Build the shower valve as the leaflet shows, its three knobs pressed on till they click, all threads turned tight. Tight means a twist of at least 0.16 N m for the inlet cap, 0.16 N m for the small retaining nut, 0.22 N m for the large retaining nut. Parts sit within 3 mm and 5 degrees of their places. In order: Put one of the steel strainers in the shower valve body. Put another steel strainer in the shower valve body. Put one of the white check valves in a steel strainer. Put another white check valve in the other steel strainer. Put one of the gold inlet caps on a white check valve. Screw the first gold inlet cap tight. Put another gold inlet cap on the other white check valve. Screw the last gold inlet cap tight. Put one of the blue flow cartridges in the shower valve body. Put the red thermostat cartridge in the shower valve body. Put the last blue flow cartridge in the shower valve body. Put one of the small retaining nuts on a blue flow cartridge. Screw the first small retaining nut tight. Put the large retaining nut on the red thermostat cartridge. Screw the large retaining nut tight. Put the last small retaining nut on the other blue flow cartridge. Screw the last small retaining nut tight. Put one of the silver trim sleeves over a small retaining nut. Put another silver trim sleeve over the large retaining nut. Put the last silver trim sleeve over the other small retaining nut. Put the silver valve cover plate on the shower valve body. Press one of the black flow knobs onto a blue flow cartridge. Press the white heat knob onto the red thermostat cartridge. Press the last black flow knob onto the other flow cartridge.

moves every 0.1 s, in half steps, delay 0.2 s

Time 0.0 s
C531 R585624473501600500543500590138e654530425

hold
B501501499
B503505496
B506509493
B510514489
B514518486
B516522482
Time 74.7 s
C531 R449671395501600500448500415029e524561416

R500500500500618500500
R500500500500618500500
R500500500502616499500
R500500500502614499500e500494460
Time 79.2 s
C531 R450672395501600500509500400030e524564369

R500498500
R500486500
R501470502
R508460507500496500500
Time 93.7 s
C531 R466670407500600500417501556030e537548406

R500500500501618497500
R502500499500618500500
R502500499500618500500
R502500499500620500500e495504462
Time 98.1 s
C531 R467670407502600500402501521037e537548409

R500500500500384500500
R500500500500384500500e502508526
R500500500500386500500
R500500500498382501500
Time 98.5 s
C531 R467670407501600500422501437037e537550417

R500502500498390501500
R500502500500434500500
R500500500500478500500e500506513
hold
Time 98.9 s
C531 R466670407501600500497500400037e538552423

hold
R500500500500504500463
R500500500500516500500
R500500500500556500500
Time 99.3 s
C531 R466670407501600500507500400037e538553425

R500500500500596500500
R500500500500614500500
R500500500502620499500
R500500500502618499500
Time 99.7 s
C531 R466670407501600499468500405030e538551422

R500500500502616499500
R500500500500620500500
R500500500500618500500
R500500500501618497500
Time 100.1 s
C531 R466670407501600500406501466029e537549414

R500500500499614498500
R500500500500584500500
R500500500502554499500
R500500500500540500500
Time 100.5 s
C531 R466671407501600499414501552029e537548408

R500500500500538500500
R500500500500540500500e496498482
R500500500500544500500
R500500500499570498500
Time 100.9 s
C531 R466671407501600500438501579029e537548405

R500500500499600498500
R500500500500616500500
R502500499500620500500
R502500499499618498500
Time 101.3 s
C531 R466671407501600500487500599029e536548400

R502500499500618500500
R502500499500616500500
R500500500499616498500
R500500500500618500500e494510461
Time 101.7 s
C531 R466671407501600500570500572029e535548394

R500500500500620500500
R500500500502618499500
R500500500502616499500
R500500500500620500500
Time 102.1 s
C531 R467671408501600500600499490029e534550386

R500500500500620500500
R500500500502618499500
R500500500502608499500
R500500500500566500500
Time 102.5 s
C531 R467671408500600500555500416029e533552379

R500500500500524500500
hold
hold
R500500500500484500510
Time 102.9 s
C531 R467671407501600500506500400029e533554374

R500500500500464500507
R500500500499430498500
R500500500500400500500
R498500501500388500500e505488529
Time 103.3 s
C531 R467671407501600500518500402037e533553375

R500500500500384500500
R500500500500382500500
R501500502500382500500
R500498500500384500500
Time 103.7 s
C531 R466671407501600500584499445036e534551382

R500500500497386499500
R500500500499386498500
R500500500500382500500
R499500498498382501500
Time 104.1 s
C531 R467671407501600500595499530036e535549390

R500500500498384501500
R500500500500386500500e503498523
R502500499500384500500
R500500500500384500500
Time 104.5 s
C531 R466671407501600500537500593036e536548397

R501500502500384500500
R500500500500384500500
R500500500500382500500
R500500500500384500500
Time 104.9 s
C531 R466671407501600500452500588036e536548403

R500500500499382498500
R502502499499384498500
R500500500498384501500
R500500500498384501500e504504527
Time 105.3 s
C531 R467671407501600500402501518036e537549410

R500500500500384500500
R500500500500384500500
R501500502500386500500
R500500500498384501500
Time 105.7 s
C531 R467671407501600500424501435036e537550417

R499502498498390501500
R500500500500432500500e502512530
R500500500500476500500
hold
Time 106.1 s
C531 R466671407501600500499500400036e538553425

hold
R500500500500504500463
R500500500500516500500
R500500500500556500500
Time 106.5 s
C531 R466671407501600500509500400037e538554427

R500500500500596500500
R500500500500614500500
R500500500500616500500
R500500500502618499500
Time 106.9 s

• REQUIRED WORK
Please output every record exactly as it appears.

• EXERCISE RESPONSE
Build the shower valve as the leaflet shows, its three knobs pressed on till they click, all threads turned tight. Tight means a twist of at least 0.16 N m for the inlet cap, 0.16 N m for the small retaining nut, 0.22 N m for the large retaining nut. Parts sit within 3 mm and 5 degrees of their places. In order: Put one of the steel strainers in the shower valve body. Put another steel strainer in the shower valve body. Put one of the white check valves in a steel strainer. Put another white check valve in the other steel strainer. Put one of the gold inlet caps on a white check valve. Screw the first gold inlet cap tight. Put another gold inlet cap on the other white check valve. Screw the last gold inlet cap tight. Put one of the blue flow cartridges in the shower valve body. Put the red thermostat cartridge in the shower valve body. Put the last blue flow cartridge in the shower valve body. Put one of the small retaining nuts on a blue flow cartridge. Screw the first small retaining nut tight. Put the large retaining nut on the red thermostat cartridge. Screw the large retaining nut tight. Put the last small retaining nut on the other blue flow cartridge. Screw the last small retaining nut tight. Put one of the silver trim sleeves over a small retaining nut. Put another silver trim sleeve over the large retaining nut. Put the last silver trim sleeve over the other small retaining nut. Put the silver valve cover plate on the shower valve body. Press one of the black flow knobs onto a blue flow cartridge. Press the white heat knob onto the red thermostat cartridge. Press the last black flow knob onto the other flow cartridge.

moves every 0.1 s, in half steps, delay 0.2 s

Time 0.0 s
C531 R585624473501600500543500590138e654530425

hold
B501501499
B503505496
B506509493
B510514489
B514518486
B516522482
Time 74.7 s
C531 R449671395501600500448500415029e524561416

R500500500500618500500
R500500500500618500500
R500500500502616499500
R500500500502614499500e500494460
Time 79.2 s
C531 R450672395501600500509500400030e524564369

R500498500
R500486500
R501470502
R508460507500496500500
Time 93.7 s
C531 R466670407500600500417501556030e537548406

R500500500501618497500
R502500499500618500500
R502500499500618500500
R502500499500620500500e495504462
Time 98.1 s
C531 R467670407502600500402501521037e537548409

R500500500500384500500
R500500500500384500500e502508526
R500500500500386500500
R500500500498382501500
Time 98.5 s
C531 R467670407501600500422501437037e537550417

R500502500498390501500
R500502500500434500500
R500500500500478500500e500506513
hold
Time 98.9 s
C531 R466670407501600500497500400037e538552423

hold
R500500500500504500463
R500500500500516500500
R500500500500556500500
Time 99.3 s
C531 R466670407501600500507500400037e538553425

R500500500500596500500
R500500500500614500500
R500500500502620499500
R500500500502618499500
Time 99.7 s
C531 R466670407501600499468500405030e538551422

R500500500502616499500
R500500500500620500500
R500500500500618500500
R500500500501618497500
Time 100.1 s
C531 R466670407501600500406501466029e537549414

R500500500499614498500
R500500500500584500500
R500500500502554499500
R500500500500540500500
Time 100.5 s
C531 R466671407501600499414501552029e537548408

R500500500500538500500
R500500500500540500500e496498482
R500500500500544500500
R500500500499570498500
Time 100.9 s
C531 R466671407501600500438501579029e537548405

R500500500499600498500
R500500500500616500500
R502500499500620500500
R502500499499618498500
Time 101.3 s
C531 R466671407501600500487500599029e536548400

R502500499500618500500
R502500499500616500500
R500500500499616498500
R500500500500618500500e494510461
Time 101.7 s
C531 R466671407501600500570500572029e535548394

R500500500500620500500
R500500500502618499500
R500500500502616499500
R500500500500620500500
Time 102.1 s
C531 R467671408501600500600499490029e534550386

R500500500500620500500
R500500500502618499500
R500500500502608499500
R500500500500566500500
Time 102.5 s
C531 R467671408500600500555500416029e533552379

R500500500500524500500
hold
hold
R500500500500484500510
Time 102.9 s
C531 R467671407501600500506500400029e533554374

R500500500500464500507
R500500500499430498500
R500500500500400500500
R498500501500388500500e505488529
Time 103.3 s
C531 R467671407501600500518500402037e533553375

R500500500500384500500
R500500500500382500500
R501500502500382500500
R500498500500384500500
Time 103.7 s
C531 R466671407501600500584499445036e534551382

R500500500497386499500
R500500500499386498500
R500500500500382500500
R499500498498382501500
Time 104.1 s
C531 R467671407501600500595499530036e535549390

R500500500498384501500
R500500500500386500500e503498523
R502500499500384500500
R500500500500384500500
Time 104.5 s
C531 R466671407501600500537500593036e536548397

R501500502500384500500
R500500500500384500500
R500500500500382500500
R500500500500384500500
Time 104.9 s
C531 R466671407501600500452500588036e536548403

R500500500499382498500
R502502499499384498500
R500500500498384501500
R500500500498384501500e504504527
Time 105.3 s
C531 R467671407501600500402501518036e537549410

R500500500500384500500
R500500500500384500500
R501500502500386500500
R500500500498384501500
Time 105.7 s
C531 R467671407501600500424501435036e537550417

R499502498498390501500
R500500500500432500500e502512530
R500500500500476500500
hold
Time 106.1 s
C531 R466671407501600500499500400036e538553425

hold
R500500500500504500463
R500500500500516500500
R500500500500556500500
Time 106.5 s
C531 R466671407501600500509500400037e538554427

R500500500500596500500
R500500500500614500500
R500500500500616500500
R500500500502618499500
Time 106.9 s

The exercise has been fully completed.